Many number theoretic questions are best attacked by studying them modulo p for all primes p (see finite fields). This is called localization and it leads to the construction of the p-adic numbers; this field of study is called local analysis and it arises from algebraic number theory.

The geometry of numbers incorporates some basic geometric concepts, such as lattices, into number-theoretic questions. It starts with Minkowski's theorem about lattice points in convex sets, and leads to basic proofs of the finiteness of the class number and Dirichlet's unit theorem, two fundamental theorems in algebraic number theory.

Combinatorial number theory deals with number theoretic problems which involve combinatorial ideas in their formulations or solutions. Paul Erdős is the main founder of this branch of number theory. Typical topics include covering system, zero-sum problems, various restricted sumsets, and arithmetic progressions in a set of integers. Algebraic or analytic methods are powerful in this field.

Computational number theory studies algorithms relevant in number theory. Fast algorithms for prime testing and integer factorization have important applications in cryptography.

Diophantus also looked for a method of finding integer solutions to linear indeterminate equations, equations that lack sufficient information to produce a single discrete set of answers. The equation $x\; +\; y\; =\; 5$ is such an equation. Diophantus discovered that many indeterminate equations can be reduced to a form where a certain category of answers is known even though a specific answer is not.

Brahmagupta in 628 handled more difficult Diophantine equations. He used the chakravala method to solve quadratic Diophantine equations, including forms of Pell's equation, such as $61x^2\; +\; 1\; =\; y^2$. His Brahma Sphuta Siddhanta was translated into Arabic in 773 and was subsequently translated into Latin in 1126. The equation $61x^2\; +\; 1\; =\; y^2$ was later posed as a problem in 1657 by the French mathematician Pierre de Fermat. The general solution to this particular form of Pell's equation was found over 70 years later by Leonhard Euler, while the general solution to Pell's equation was found over 100 years later by Joseph Louis Lagrange in 1767. Meanwhile, many centuries ago, the general solution to Pell's equation was recorded by Bhaskara II in 1150, using a modified version of Brahmagupta's chakravala method, which he also used to find the general solution to other indeterminate quadratic equations and quadratic Diophantine equations.
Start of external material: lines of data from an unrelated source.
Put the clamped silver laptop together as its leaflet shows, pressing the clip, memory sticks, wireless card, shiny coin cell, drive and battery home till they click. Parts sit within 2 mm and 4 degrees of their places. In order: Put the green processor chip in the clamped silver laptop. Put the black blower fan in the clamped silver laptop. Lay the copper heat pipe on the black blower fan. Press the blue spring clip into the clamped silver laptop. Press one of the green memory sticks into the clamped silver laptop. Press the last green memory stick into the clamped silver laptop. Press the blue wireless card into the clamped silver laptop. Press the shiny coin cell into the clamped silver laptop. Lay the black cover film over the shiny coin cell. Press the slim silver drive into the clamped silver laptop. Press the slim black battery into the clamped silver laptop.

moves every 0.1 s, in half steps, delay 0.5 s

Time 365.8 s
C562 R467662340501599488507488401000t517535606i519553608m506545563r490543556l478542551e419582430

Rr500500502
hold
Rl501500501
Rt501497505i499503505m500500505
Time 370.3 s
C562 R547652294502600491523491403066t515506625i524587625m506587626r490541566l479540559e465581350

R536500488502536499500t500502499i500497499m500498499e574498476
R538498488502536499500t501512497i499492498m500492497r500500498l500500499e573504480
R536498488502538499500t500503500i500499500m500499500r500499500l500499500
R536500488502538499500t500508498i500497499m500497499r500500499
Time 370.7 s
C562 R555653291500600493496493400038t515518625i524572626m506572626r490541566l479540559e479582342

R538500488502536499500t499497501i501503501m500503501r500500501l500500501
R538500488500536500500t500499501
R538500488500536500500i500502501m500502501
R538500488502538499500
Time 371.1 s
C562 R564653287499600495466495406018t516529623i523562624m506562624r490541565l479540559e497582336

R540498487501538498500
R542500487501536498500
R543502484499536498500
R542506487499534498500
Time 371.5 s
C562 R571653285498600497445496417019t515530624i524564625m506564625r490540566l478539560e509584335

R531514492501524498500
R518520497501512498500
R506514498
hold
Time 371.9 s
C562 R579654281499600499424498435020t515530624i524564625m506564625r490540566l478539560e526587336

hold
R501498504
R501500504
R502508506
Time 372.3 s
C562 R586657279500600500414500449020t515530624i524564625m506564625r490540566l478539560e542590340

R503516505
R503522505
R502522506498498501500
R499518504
Bhaskara's chakravala method for finding the general solution to Pell's equation was much simpler than the method used by Lagrange over 600 years later. Bhaskara also found solutions to other indeterminate quadratic, cubic, quartic, and higher-order polynomial equations. Narayana Pandit further improved on the chakravala method and found more general solutions to other indeterminate quadratic and higher-order polynomial equations.

In the 10th century, al-Haitham seems to have been the first to attempt to classify all even perfect numbers (numbers equal to the sum of their proper divisors) as those of the form $2^\{k-1\}(2^k\; -\; 1)$ where $2^k\; -\; 1$ is prime. Al-Haytham is also the first person to state Wilson's theorem, namely that if p is prime then $1+(p-1)!$ is divisible by $p$. It is unclear whether he knew how to prove this result. It is called Wilson's theorem because of a comment made by Edward Waring in 1770 that John Wilson had noticed the result. There is no evidence that John Wilson knew how to prove it and most certainly Waring did not. Lagrange gave the first proof in 1771.

Amicable numbers played a large role in Islamic mathematics. In the 13th century, Persian mathematician Al-Farisi gave a new proof of Thabit ibn Qurra's theorem, introducing important new ideas concerning factorisation and combinatorial methods. He also gave the pair of amicable numbers 17296, 18416 which have been attributed to Euler, but we know that these were known earlier than al-Farisi, perhaps even by Thabit ibn Qurra himself. In the 17th century, Muhammad Baqir Yazdi gave the pair of amicable numbers 9,363,584 and 9,437,056 still many years before Euler's contribution.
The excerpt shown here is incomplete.